The antirheumatoid agent
aurothiomalate (ATM) is a potent inhibitor of oncogenic
PKC iota. ATM inhibits non-small
lung cancer (NSCLC) growth by binding
PKC iota and blocking activation of a PKC iota-Par6-Rac1-Pak-Mek 1,2-Erk 1,2 signaling pathway. Here, we assessed the growth inhibitory activity of ATM in a panel of human cell lines representing major
lung cancer subtypes. ATM inhibited anchorage-independent growth in all lines tested with IC(50)s ranging from approximately 300 nmol/L to >100 micromol/L. ATM sensitivity correlates positively with expression of
PKC iota and Par6, but not with the
PKC iota binding protein p62, or the proposed targets of ATM in
rheumatoid arthritis (RA),
thioredoxin reductase 1 or 2.
PKC iota expression profiling revealed that a significant subset of primary NSCLC
tumors express
PKC iota at or above the level associated with ATM sensitivity.
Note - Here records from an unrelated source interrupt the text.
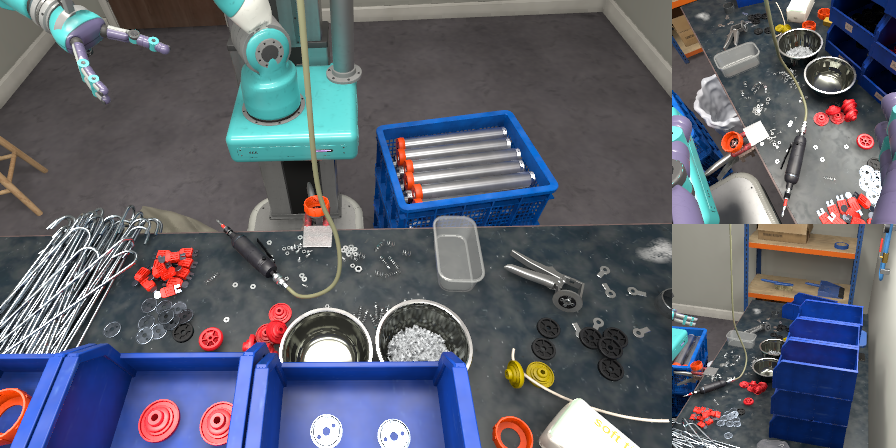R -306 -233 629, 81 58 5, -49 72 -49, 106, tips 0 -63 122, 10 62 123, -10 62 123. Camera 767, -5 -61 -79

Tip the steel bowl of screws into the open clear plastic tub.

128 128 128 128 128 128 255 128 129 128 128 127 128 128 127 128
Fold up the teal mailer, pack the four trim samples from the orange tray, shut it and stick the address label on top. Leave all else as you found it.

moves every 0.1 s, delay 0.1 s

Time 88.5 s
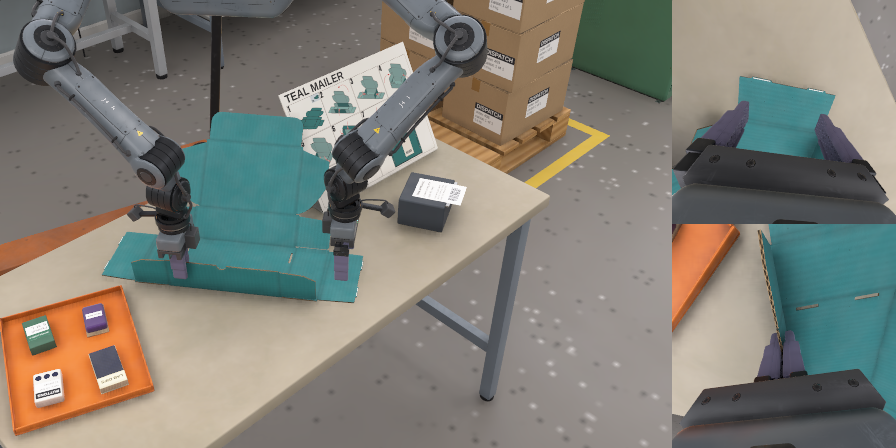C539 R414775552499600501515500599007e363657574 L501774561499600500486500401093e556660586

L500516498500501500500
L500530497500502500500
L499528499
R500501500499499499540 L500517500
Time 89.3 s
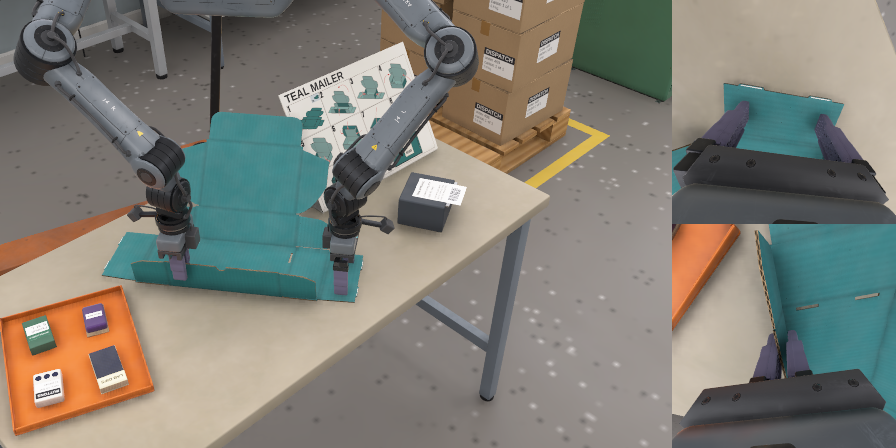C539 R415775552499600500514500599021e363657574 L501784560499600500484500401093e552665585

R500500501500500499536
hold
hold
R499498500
ATM sensitivity is not associated with general sensitivity to the
cytotoxic agents cis-platin, placitaxel, and
gemcitabine. ATM inhibits tumorigenicity of both sensitive and insensitive lung cell
tumors in vivo at plasma
drug concentrations achieved in RA patients undergoing ATM
therapy. ATM inhibits
Mek/Erk signaling and decreases proliferative index without effecting
tumor apoptosis or vascularization in vivo. We conclude that ATM exhibits potent antitumor activity against major
lung cancer subtypes, particularly
tumor cells that express high levels of the ATM target
PKC iota and Par6. Our results indicate that
PKC iota expression profiling will be useful in identifying
lung cancer patients most likely to respond to ATM
therapy in an ongoing clinical trial.